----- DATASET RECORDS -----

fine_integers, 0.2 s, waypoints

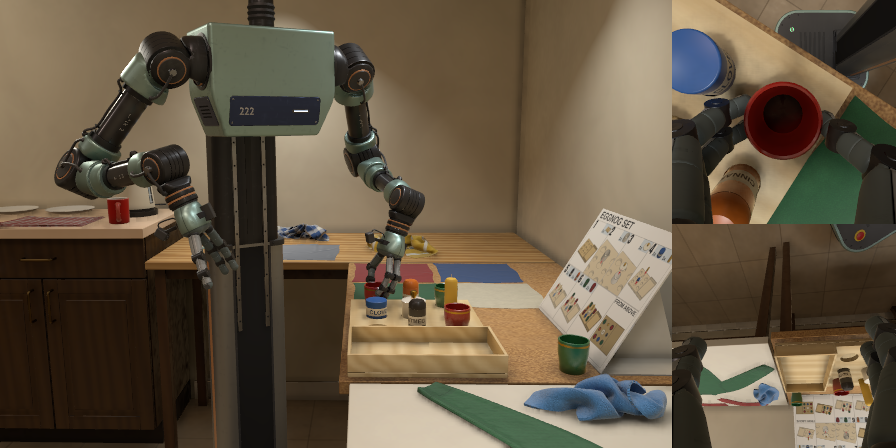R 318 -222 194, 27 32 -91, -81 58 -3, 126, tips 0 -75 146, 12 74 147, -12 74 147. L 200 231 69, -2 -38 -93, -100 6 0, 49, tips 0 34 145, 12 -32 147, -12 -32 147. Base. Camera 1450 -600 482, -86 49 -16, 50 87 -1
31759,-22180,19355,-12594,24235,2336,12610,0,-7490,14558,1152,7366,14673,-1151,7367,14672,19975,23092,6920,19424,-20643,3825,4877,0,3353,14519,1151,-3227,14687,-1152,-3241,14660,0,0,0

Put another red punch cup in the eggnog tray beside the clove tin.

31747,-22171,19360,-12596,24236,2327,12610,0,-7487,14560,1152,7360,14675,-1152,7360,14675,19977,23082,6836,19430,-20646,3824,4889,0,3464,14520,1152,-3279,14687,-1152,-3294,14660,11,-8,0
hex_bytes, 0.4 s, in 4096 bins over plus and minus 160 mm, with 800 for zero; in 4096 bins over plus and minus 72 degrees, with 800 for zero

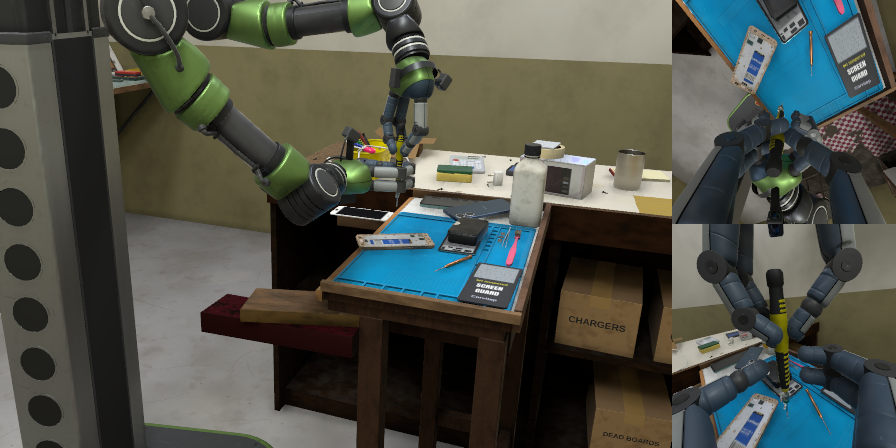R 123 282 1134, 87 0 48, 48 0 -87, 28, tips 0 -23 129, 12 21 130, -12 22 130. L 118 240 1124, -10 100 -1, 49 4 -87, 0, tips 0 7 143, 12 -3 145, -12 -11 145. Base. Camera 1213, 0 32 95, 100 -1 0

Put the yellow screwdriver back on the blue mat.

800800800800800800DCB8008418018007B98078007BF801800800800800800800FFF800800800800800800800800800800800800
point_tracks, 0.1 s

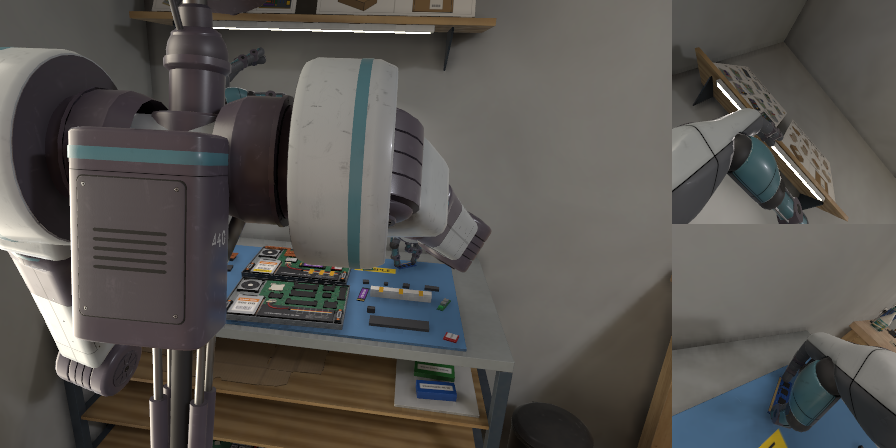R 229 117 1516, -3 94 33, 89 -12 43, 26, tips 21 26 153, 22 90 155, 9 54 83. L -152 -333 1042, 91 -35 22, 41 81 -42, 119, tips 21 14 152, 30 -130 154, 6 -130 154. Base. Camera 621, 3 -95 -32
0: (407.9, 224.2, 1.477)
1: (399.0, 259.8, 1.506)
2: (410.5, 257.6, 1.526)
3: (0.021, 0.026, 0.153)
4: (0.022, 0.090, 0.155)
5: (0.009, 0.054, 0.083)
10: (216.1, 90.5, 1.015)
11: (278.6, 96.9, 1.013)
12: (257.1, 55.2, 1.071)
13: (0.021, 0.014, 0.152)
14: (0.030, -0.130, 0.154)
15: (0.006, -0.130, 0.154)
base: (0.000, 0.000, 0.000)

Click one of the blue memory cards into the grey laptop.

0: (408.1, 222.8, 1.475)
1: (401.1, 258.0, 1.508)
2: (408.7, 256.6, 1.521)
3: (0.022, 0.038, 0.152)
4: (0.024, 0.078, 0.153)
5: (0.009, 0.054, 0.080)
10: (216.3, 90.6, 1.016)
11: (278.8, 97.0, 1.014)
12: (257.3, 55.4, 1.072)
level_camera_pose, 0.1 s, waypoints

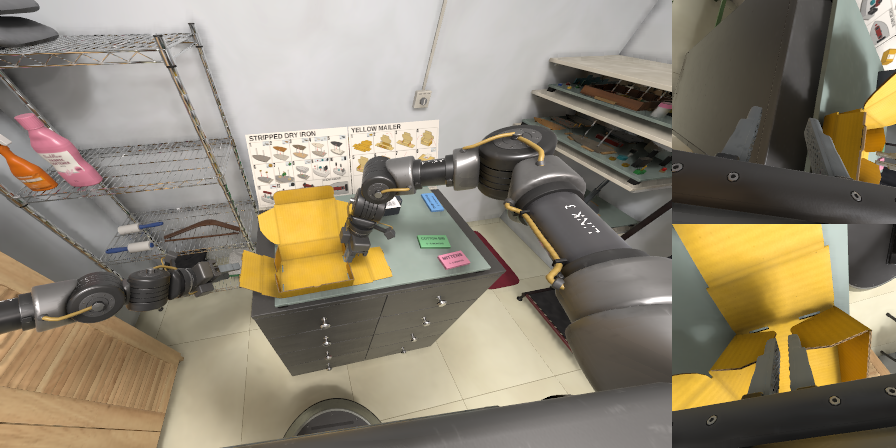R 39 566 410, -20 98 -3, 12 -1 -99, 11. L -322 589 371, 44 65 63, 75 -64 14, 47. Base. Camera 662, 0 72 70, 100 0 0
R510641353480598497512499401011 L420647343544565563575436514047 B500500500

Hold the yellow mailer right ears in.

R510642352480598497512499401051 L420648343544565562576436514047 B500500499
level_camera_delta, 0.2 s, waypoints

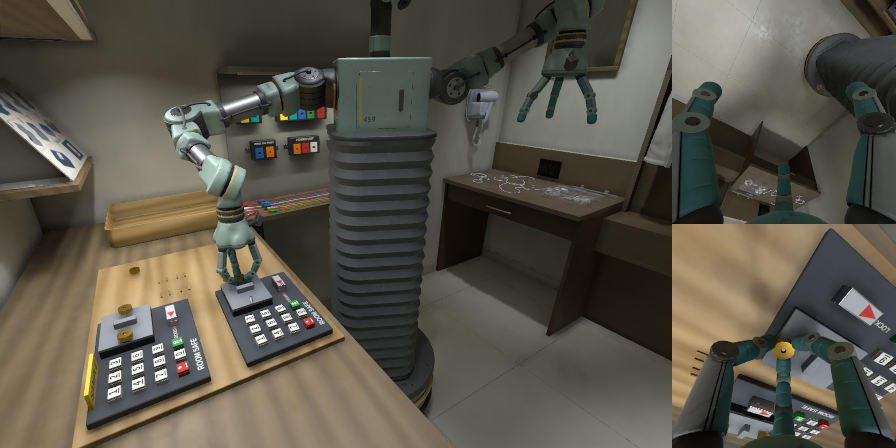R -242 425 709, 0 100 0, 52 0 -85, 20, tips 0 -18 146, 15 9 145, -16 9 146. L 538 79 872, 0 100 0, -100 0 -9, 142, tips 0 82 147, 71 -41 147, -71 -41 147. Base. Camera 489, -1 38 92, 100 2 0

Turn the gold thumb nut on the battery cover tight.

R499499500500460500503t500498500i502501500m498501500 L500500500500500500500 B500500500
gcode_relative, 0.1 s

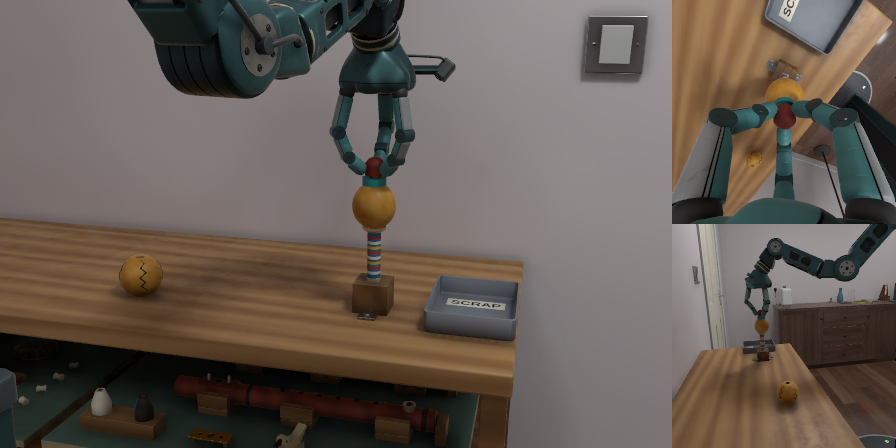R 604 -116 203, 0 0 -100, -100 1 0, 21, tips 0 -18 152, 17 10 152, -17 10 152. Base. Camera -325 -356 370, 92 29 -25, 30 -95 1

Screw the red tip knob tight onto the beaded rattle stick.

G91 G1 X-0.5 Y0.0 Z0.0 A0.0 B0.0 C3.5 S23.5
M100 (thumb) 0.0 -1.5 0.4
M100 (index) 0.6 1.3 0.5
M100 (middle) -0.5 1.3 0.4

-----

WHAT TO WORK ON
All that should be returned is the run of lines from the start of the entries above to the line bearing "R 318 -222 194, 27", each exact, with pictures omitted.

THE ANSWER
fine_integers, 0.2 s, waypoints

R 318 -222 194, 27 32 -91, -81 58 -3, 126, tips 0 -75 146, 12 74 147, -12 74 147. L 200 231 69, -2 -38 -93, -100 6 0, 49, tips 0 34 145, 12 -32 147, -12 -32 147. Base. Camera 1450 -600 482, -86 49 -16, 50 87 -1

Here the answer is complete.